2. The Two Languages: The "Recipe" vs. The "Shopping List"

To ask questions (queries) on this giant map, the authors invent two new languages. They are equivalent, meaning you can translate one into the other, but they feel different.

A. Categorical Calculus (The "Descriptive Recipe")

  • What it is: A declarative language. You describe what you want to find, not how to find it.
  • The Analogy: Imagine you are ordering a custom cake. You tell the baker: "I want a cake that has chocolate frosting, is shaped like a car, and has a red ribbon." You don't tell them how to mix the batter or bake it; you just describe the final result.
  • In the paper: This language lets you say things like, "Find me a person who is an ancestor of John" or "Find a path from A to B." It uses logic symbols (AND, OR, IF) to describe the properties of the data you want.

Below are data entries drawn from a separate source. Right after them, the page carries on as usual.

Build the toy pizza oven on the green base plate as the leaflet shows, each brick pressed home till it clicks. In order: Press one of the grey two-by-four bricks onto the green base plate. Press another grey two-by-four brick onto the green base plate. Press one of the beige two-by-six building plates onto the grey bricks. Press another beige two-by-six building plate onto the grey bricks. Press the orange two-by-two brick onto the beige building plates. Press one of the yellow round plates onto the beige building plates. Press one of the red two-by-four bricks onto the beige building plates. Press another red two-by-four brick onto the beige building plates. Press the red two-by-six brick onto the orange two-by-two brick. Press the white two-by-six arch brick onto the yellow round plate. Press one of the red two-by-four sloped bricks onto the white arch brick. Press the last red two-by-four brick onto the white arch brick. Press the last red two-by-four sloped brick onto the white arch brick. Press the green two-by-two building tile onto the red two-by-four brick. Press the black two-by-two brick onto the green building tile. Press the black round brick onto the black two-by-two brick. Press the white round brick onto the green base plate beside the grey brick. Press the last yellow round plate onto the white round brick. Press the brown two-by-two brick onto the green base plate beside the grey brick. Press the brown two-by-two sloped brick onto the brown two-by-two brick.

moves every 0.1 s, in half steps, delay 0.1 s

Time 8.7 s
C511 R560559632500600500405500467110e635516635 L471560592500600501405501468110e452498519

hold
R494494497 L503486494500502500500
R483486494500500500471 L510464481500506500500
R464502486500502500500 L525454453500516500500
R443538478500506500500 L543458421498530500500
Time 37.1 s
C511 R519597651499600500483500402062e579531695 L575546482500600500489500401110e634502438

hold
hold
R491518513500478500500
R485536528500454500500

B. Categorical Algebra (The "Step-by-Step Toolkit")

  • What it is: A procedural language. It gives you a set of tools to physically manipulate the data to get the answer.
  • The Analogy: This is the baker's instruction manual. It says: "Take the chocolate flour, sift it (Select), mix it with the eggs (Map), cut out the car shape (Project), and glue the ribbon on (Join)."
  • In the paper: They introduce special tools (operators) that work on all data types:
    • Map: Follow a road from one place to another.
    • Select: Filter out the places that don't match your criteria (e.g., "Only keep customers over 18").
    • Project: Look at only specific details (e.g., "Show me just the names, not the addresses").
    • Limit (The "Join" Tool): This is the super-power. It takes two separate maps and snaps them together where the roads connect. It's like merging the "Customer" list with the "Order" list because they share a "Customer ID."
    • GetReach: A special tool for the Social Network wing that finds everyone you can reach by walking down a certain number of roads (e.g., "Find everyone John is connected to, even if it takes 5 friends to get there").

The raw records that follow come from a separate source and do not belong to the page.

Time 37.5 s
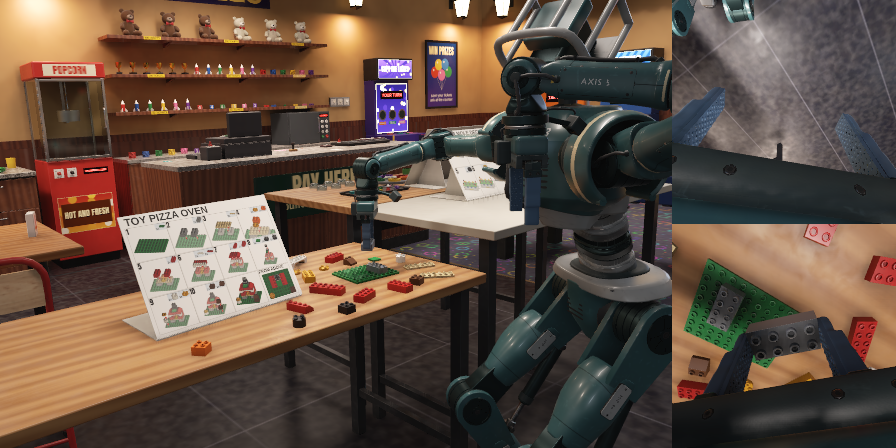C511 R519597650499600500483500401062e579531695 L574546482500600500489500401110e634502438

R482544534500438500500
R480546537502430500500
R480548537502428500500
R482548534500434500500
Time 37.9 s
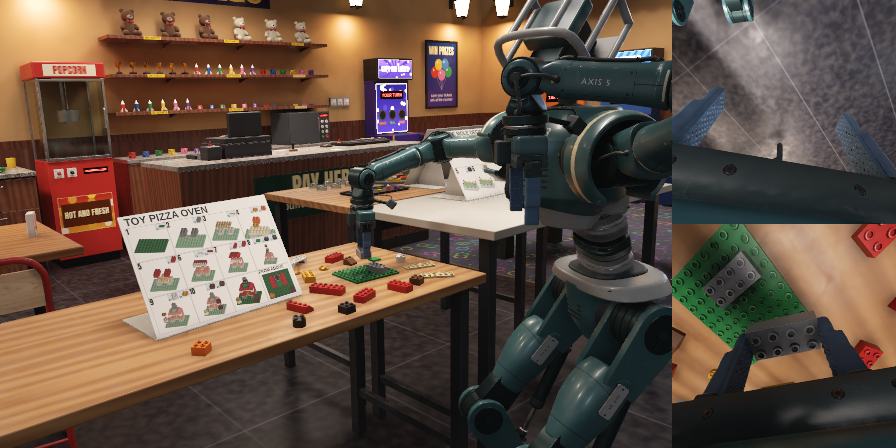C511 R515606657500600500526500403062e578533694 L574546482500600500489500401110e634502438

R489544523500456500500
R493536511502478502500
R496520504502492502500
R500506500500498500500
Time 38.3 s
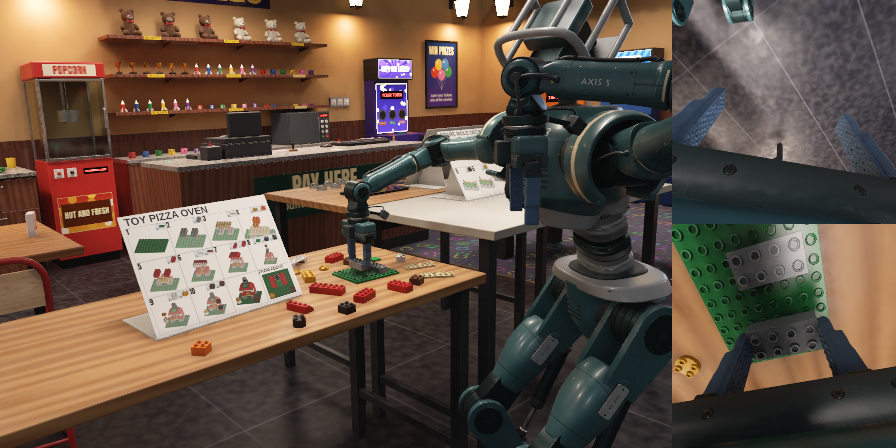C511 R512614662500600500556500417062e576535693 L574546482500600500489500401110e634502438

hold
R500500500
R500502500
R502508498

3. The "Aha!" Moment: They Are the Same

The paper proves a major theorem: The Recipe and the Toolkit are interchangeable.
If you can describe a result using the "Recipe" (Calculus), you can build it using the "Toolkit" (Algebra), and vice versa. This is huge because it means database engineers can write a query in the easy, descriptive way, and the computer can automatically translate it into the efficient, step-by-step way to run it.

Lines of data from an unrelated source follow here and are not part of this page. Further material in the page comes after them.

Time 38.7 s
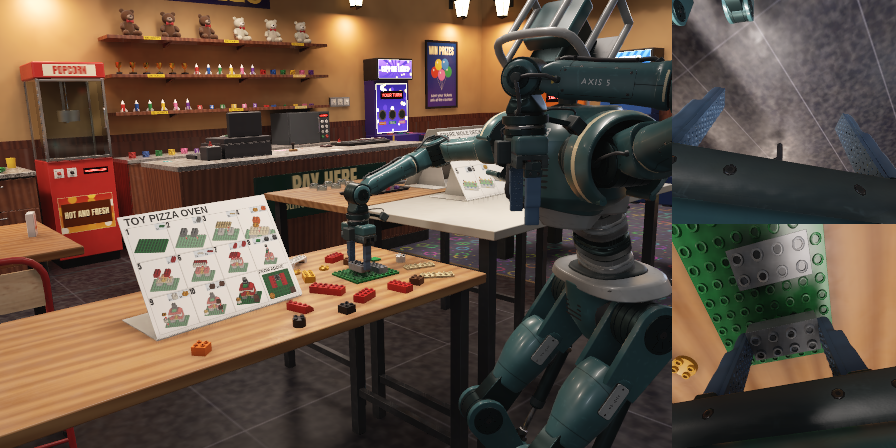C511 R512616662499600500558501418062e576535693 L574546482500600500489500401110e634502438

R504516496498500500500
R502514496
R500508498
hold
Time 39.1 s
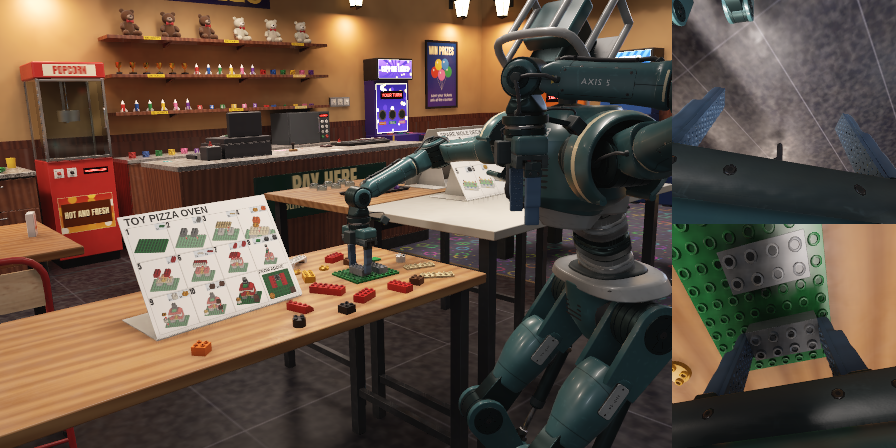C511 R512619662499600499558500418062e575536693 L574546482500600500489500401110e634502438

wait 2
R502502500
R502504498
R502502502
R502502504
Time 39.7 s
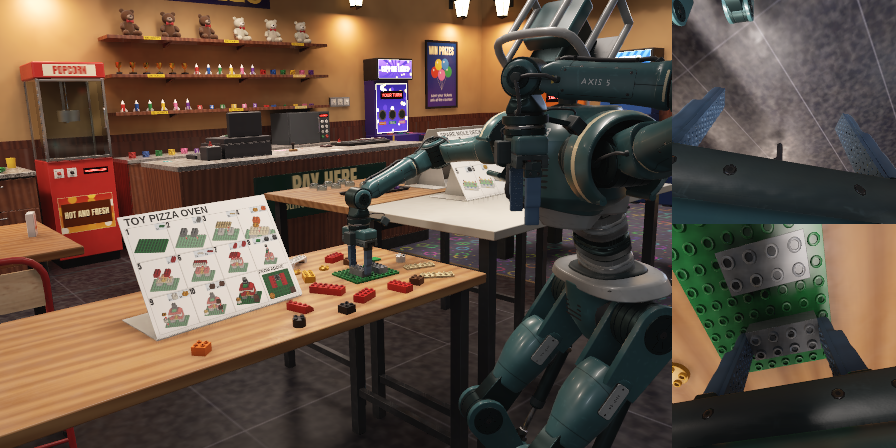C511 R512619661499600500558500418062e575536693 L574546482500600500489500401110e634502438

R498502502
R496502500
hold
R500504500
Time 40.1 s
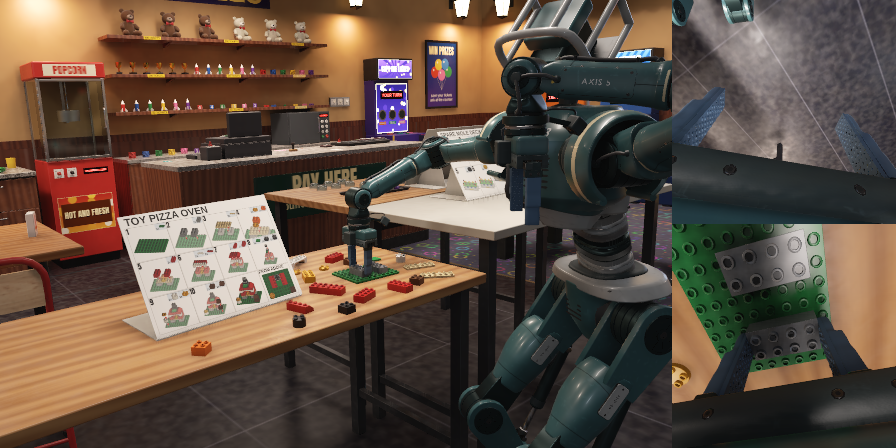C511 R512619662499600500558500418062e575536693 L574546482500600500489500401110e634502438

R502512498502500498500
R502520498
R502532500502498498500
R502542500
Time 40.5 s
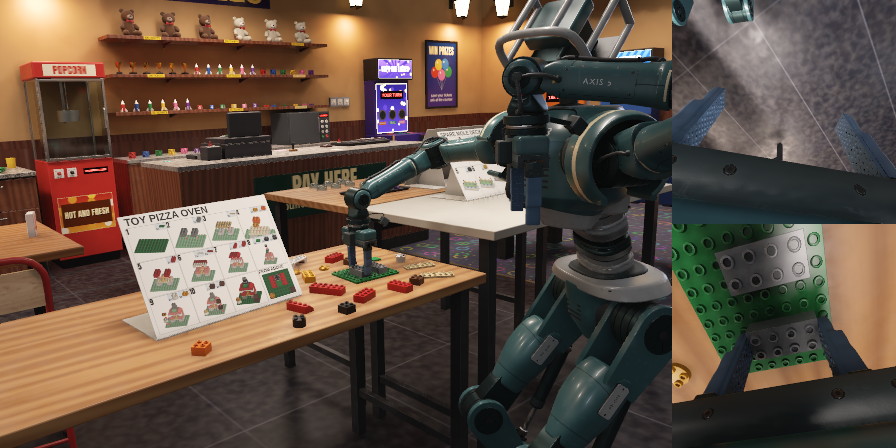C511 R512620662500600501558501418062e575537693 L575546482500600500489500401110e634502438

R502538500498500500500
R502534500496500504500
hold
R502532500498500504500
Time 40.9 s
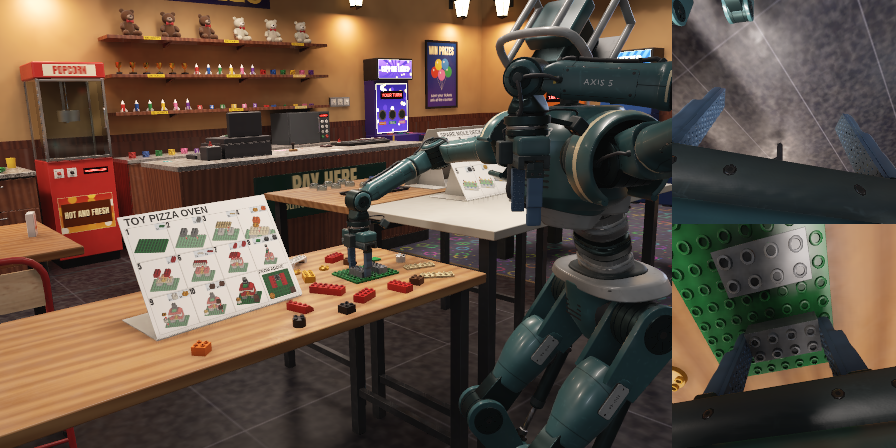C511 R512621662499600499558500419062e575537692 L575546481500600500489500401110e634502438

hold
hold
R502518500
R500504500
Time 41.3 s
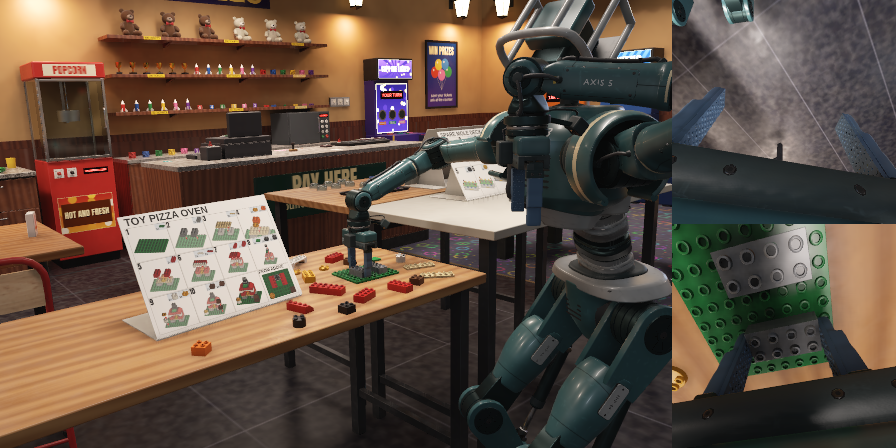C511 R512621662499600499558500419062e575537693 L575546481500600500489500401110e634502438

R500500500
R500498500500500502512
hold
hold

4. Making it Faster: The "Optimization" Rules

Once you have a toolkit, you want to use it efficiently. The paper provides a set of rules for rearranging your tools to make the work faster.

  • The Analogy: Imagine you are cleaning a house.
    • Bad way: Pick up every sock in the house, put them in a pile, then go back and throw away the dirty ones.
    • Good way (Optimization): Go to the room, pick up only the dirty socks, and throw them away immediately.
  • In the paper: They show rules like "Pushing the filter down." If you want to find "Male students who took Math," the computer shouldn't first find all students, then all math classes, and then filter. It should filter for "Male" first, then find their math classes. This saves massive amounts of time and computer memory.

5. Why Does This Matter?

We live in an era of "Multi-Model Data." Our apps use graphs for social media, trees for JSON files, and tables for billing. Currently, building systems that handle all of this is a nightmare of complexity.

This paper provides the theoretical foundation to build a single, unified database engine that understands all these shapes at once. It's like inventing a universal remote control that works on your TV, your stereo, and your lights, rather than needing three different remotes.

In summary:
The authors took the abstract math of Category Theory (which usually deals with very high-level shapes) and turned it into a practical instruction manual for querying modern, messy, multi-format data. They gave us a way to speak about data relationships in a single, unified language, ensuring that no matter how complex your data structure is, you can ask it a question and get an answer efficiently.